What the World Needs Now is Smarter Collaboration

Posted on

30 Mar

2023

Dittmar & Indrenius > Insight > What the World Needs Now is Smarter Collaboration

Everyone talks about it, many companies have it proclaimed in their strategy and think they are already doing it, but do we really know how to make collaboration happen?

We invited Dr. Heidi K.Gardner, a Distinguished Fellow at Harvard Law School and a former professor at Harvard Business School, to share fresh insights and research from her latest book “Smarter Collaboration – A New Approach to Breaking Down Barriers and Transforming Work” at our Afterwork event on 6 February 2023.
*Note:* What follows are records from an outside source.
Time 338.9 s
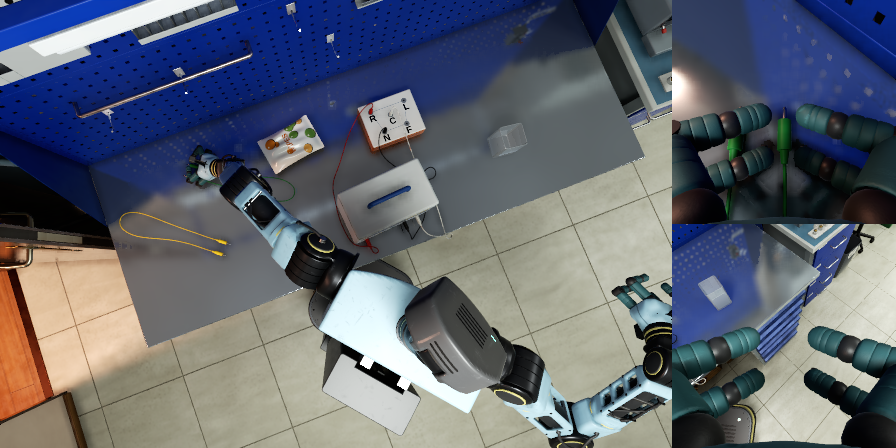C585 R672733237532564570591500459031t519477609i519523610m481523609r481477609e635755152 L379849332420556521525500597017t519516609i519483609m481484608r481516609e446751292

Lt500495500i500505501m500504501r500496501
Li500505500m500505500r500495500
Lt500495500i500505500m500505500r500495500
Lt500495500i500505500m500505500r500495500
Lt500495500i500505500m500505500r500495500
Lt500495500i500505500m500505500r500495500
Gardner first presented herself as the nerdy Harvard professor who has data behind every hypothesis. “Collaboration”, she said, “is not a soft topic for two reasons. First, collaboration is hard. Second, there is hard evidence and data behind it.”

Gardner challenged the audience to think about today’s trends: market volatility, hybrid working, fast-developing technology. At the same time, she noted, there is a strong trend for professional specialisation. We have more and more experts with narrow, deep expertise, whereas the problems we face are anything except narrow and clearly defined. Tackling problems that are VUCA (volatile, uncertain, complex, and ambiguous – or just plain “messy”), Gardner said, require crossing silos and building teams of experts with complementary expertise. Almost any problem that requires our brains, she explained, has many angles to it.
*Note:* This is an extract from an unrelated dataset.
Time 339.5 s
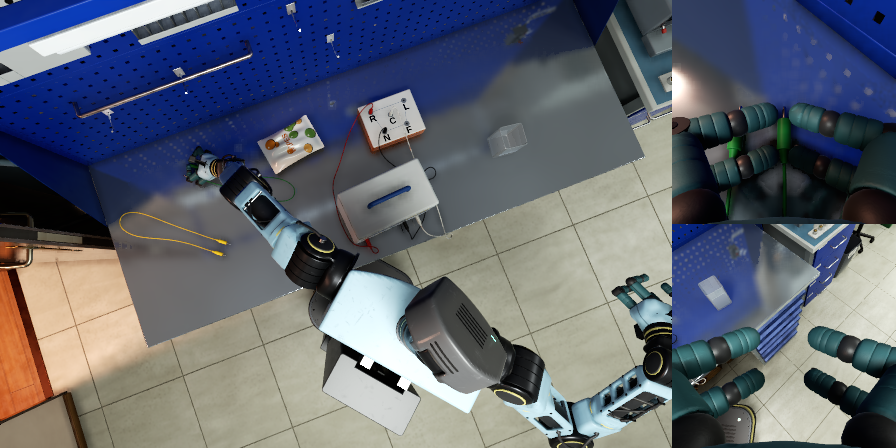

“We need people who think differently than us and who know something different than we do.”

Many interesting real-life examples from her research were touched on, but her central theme was how to create a team for smart collaboration. According to Gardner, the first thing for us to do is to start with the end in mind to clarify the context of the problem. Next, in determining who would be the right people to reach that end, we need to expand beyond the boundaries of the “usual suspects”. Maybe it’s a futurist, maybe it’s an HR professional or maybe an economist, whose expertise and life experience would help us understand the issue and innovate better. “We need people who think differently than us and who know something different than we do”, Gardner pointed out. Finally, we need to truly engage them, not only have them appear on the team.
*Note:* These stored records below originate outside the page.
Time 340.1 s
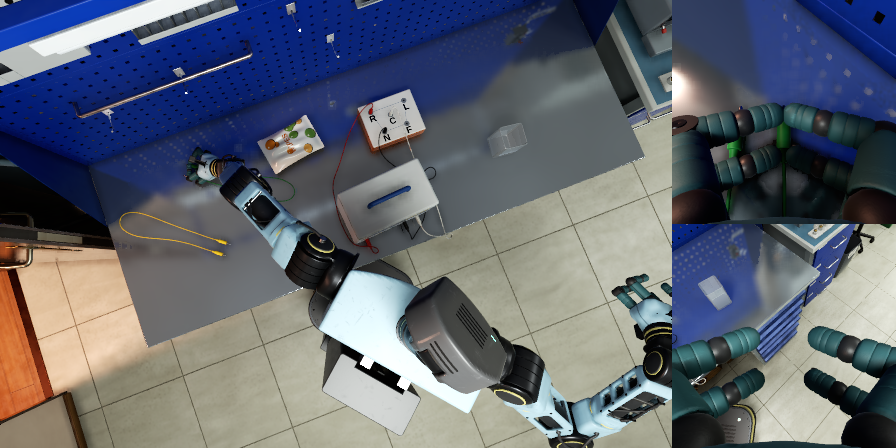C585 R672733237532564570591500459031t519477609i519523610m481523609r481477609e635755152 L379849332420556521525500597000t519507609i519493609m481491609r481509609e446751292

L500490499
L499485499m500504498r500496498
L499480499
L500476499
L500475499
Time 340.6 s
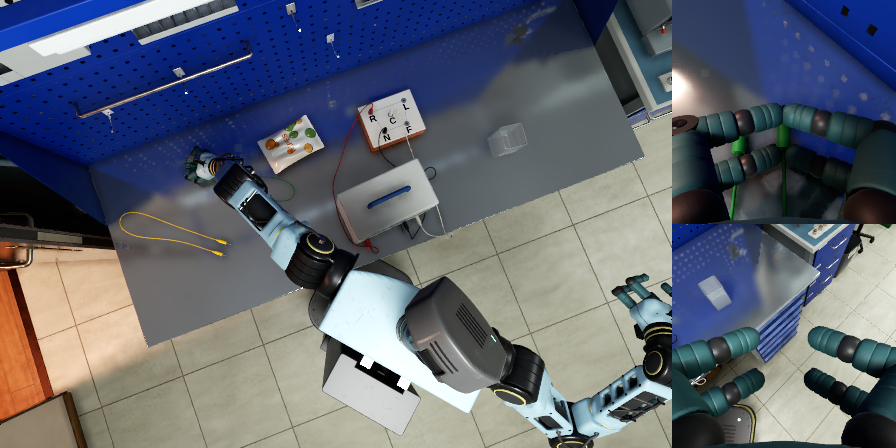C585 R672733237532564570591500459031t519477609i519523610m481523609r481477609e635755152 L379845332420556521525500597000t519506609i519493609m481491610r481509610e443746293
Gardner reminded us that conflict is almost unavoidable when working with someone with a different background – whether this is their expertise, culture, upbringing, or way of thinking. She challenged us as leaders and professionals to welcome a bit of conflict, tension and friction over harmony to get the most out of collaboration. This isn’t necessarily easy: embedding a truly collaborative corporate culture that achieves strategic outcomes depends on leadership focus and strategic oversight.